“Are you going to be on David Suzuki?” That’s what one youngster asked one day last fall during Graham Slater’s customary research ride through a Toronto park. Another time, the Guelph grad student was pulled over by a police officer who wanted to check out the suspect mechanism mounted on the handlebars of his mountain bike.
Slater didn’t mind the attention.
His two-wheeled pursuit of a master’s degree in landscape architecture saw him occasionally playing U of G ambassador to curious Torontonians last fall. Surprisingly, he says, a few passersby actually knew that the instruments mounted on his homemade bike gizmo measured microclimate variables like temperature and humidity.
This fall his work gained more attention. His thesis project ─ “The Cooling Ability of Urban Parks” ─ won an international student research excellence award from the American Society of Landscape Architects (ASLA). He received the award in September in Washington, D.C.
Prof. Robert Brown, School of Environmental Design and Rural Development, says the ASLA competition attracts student entries from around the world, but the jury seldom gives out the excellence award. Referring to his student, Brown says the award is “a tremendous recognition of his accomplishment and also of the quality of research done in the master of landscape architecture program at the University of Guelph.”
Slater, who graduated this spring, spent three years working with Brown and Terry Gillespie, professor emeritus in the School of Environmental Sciences. They study human thermal comfort, or how to use wind, temperature, sunshine and other climatic factors to design optimum outdoor spaces for people.
Big cities are getting bigger and warmer, says Slater. He wondered how much parks and green spaces might help to cool the surrounding streetscape, providing relief and maybe even improving health for city dwellers during sweltering summers.
To find out, he chose four parks in Toronto; the city’s recorded warming trends and high urban density make it a likely model for tomorrow’s urban conditions. He drove into the city from Guelph last year to conduct measurements; he’s now living in an apartment in Toronto’s Leslieville area near the Beaches.
For his thesis, he ended up using data from Withrow Park alone, the only site where wind direction remained constant during his 10-day study in September 2009.
All four parks were bounded by streets on all sides and were bisected by roads that allowed Slater to pedal a straight line through and beyond the space.
Recording during each transect from before the park entrance and beyond its exit, his instruments measured temperature, solar radiation and humidity. By visiting early afternoons on sunny days, he hoped to hit the hottest part of the day to record the widest heating-cooling differential.
He found that parks were up to 7 C cooler than the surrounding streets and that their cooling effect could extend almost 100 metres into the neighbourhood, depending on the amount of traffic nearby.
His advice for urban planners and landscape architects in designing neighbourhoods and urban spaces?
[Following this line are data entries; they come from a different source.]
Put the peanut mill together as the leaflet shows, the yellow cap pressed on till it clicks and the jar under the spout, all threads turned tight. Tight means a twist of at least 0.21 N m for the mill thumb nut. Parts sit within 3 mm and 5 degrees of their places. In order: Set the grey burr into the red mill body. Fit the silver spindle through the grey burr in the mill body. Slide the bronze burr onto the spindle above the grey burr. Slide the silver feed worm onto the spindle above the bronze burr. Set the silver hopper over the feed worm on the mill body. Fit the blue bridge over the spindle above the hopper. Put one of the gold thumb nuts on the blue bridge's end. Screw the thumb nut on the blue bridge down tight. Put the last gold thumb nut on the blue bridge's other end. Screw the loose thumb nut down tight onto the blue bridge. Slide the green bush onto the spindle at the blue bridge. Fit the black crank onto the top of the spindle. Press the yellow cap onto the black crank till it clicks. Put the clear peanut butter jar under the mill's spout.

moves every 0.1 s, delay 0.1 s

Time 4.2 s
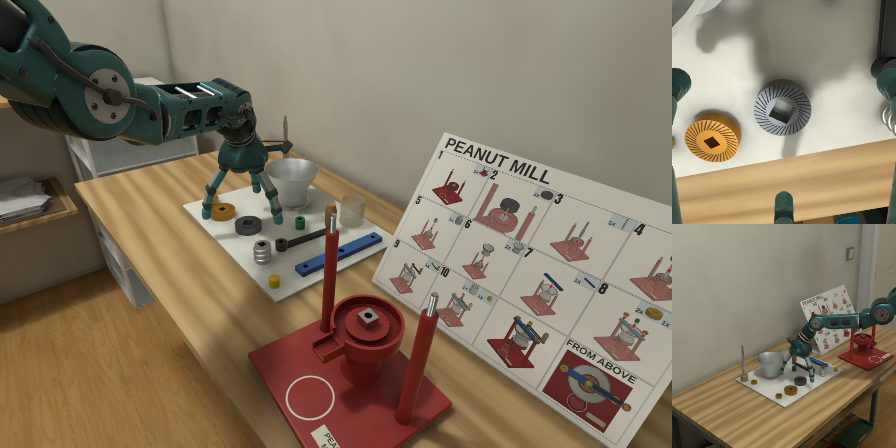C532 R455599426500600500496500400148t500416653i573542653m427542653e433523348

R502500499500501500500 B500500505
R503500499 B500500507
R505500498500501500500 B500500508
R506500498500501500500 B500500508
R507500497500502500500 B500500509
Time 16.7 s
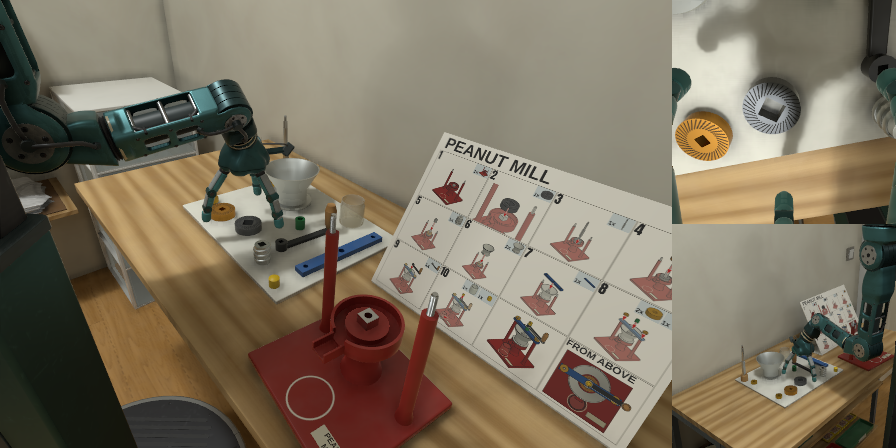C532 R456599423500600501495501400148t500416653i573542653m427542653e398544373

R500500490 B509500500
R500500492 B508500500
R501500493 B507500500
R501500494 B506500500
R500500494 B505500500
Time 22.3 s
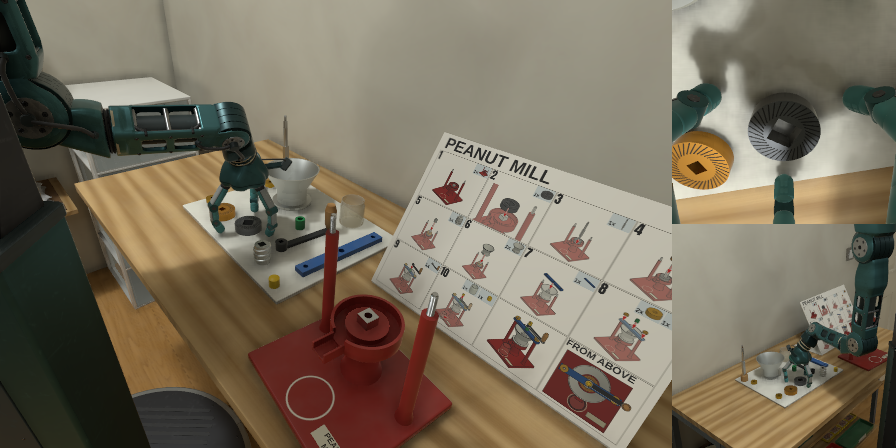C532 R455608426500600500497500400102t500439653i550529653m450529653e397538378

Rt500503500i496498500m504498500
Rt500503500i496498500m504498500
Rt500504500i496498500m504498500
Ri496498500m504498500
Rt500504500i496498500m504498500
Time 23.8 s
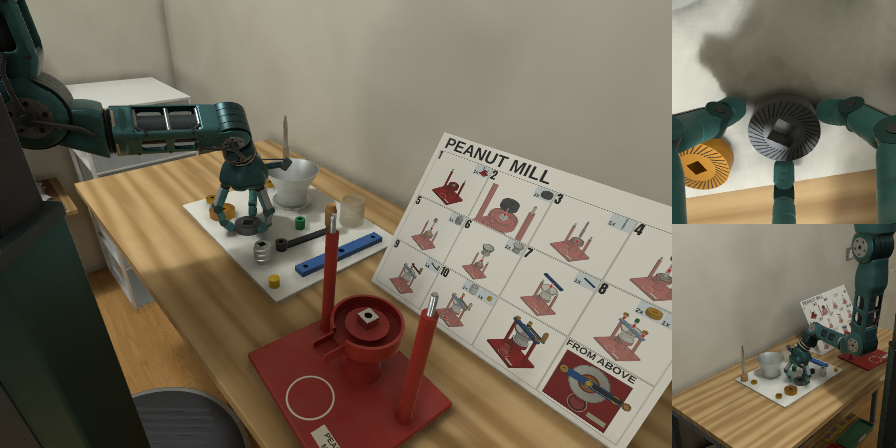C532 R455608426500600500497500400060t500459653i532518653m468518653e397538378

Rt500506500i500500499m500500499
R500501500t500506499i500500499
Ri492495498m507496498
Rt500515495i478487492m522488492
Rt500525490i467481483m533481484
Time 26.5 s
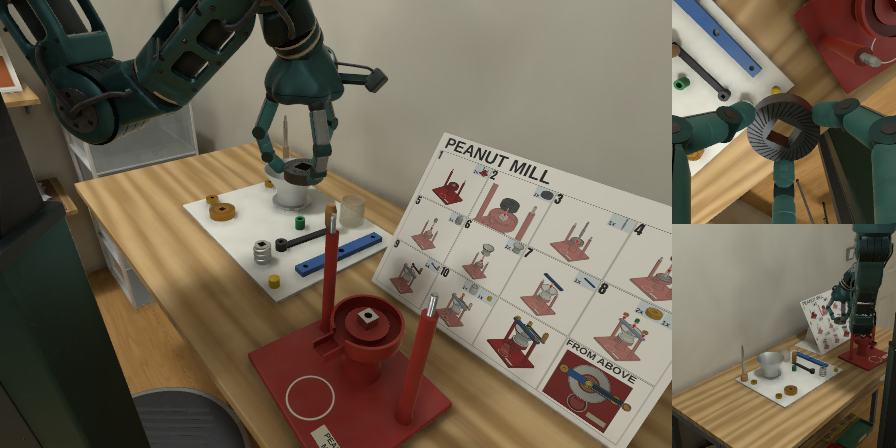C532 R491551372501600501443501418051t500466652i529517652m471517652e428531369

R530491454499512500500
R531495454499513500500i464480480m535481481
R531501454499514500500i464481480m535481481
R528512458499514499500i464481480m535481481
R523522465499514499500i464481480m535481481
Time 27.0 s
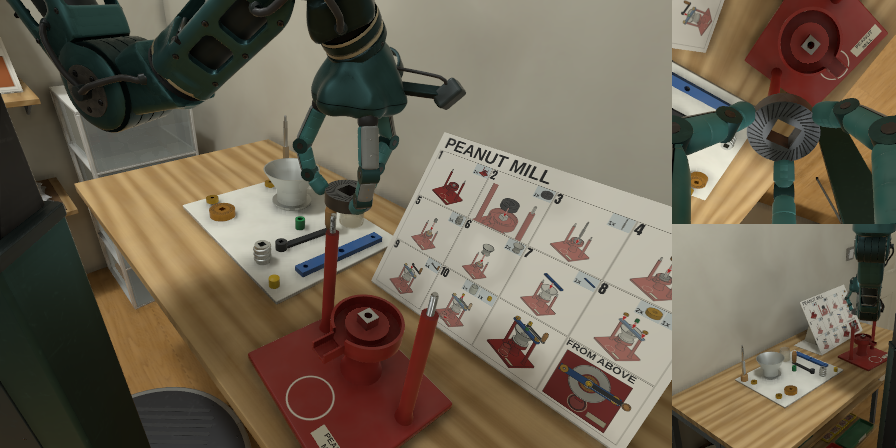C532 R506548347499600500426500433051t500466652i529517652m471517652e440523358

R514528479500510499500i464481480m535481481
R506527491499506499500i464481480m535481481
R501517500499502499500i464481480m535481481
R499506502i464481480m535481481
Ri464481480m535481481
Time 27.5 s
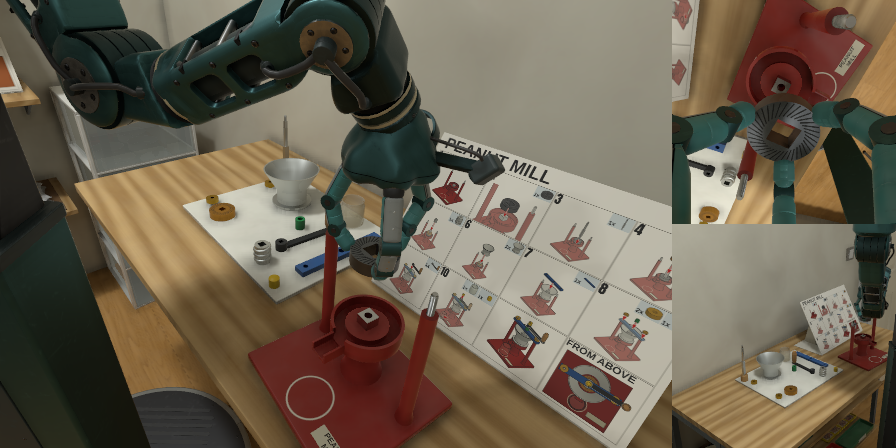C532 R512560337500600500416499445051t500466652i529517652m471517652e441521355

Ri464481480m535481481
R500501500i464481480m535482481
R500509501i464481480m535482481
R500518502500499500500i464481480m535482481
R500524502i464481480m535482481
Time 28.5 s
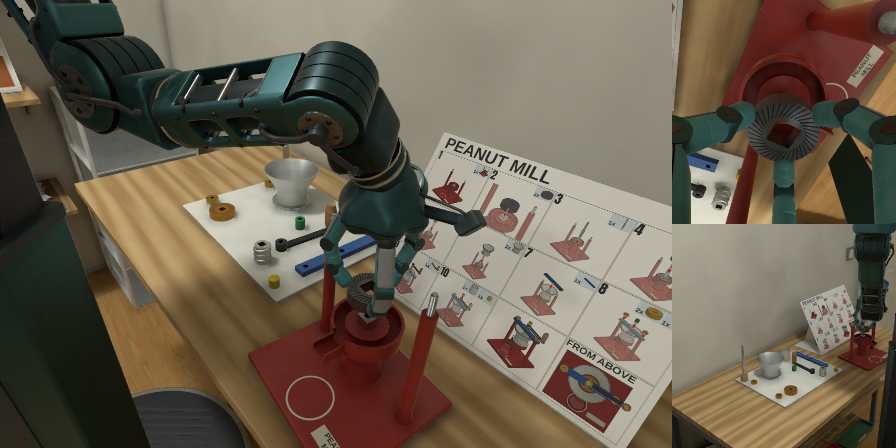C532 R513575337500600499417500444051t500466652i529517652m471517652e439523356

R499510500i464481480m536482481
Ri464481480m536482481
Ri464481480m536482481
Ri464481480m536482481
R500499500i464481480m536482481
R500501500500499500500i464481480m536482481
Establish more, smaller parks rather than one single large oasis. “Busy streets should be positioned away from the edges of parks and parallel to prevailing summer winds to allow cool air extension from parks.”
Slater suggests planting lots of shade trees in parks and along city streets. Broad-leaved trees like maples and oaks substantially reduce air temperature, not just from shade but from releasing cooling water vapour into the air.
An area with trees also cools better than a large green space without them. “Open grass areas can be almost as warm as an open street in the sun on hot, sunny days.”
Among the few studies of parks’ urban cooling, he says, most have measured in “snapshot” fashion rather than completing a continuous stream of data as Slater did. That allowed him to look at changes throughout the park, not just cool or hot spots.
He got interested in microclimates after taking a course with Brown early in his master’s program. Brown had looked at the cooling effects of rice paddies in Japan.
Earlier, Slater studied kinesiology at the University of Waterloo. He practised landscape construction for 10 years before returning to school three years ago. He hopes to continue studying microclimate and landscape design.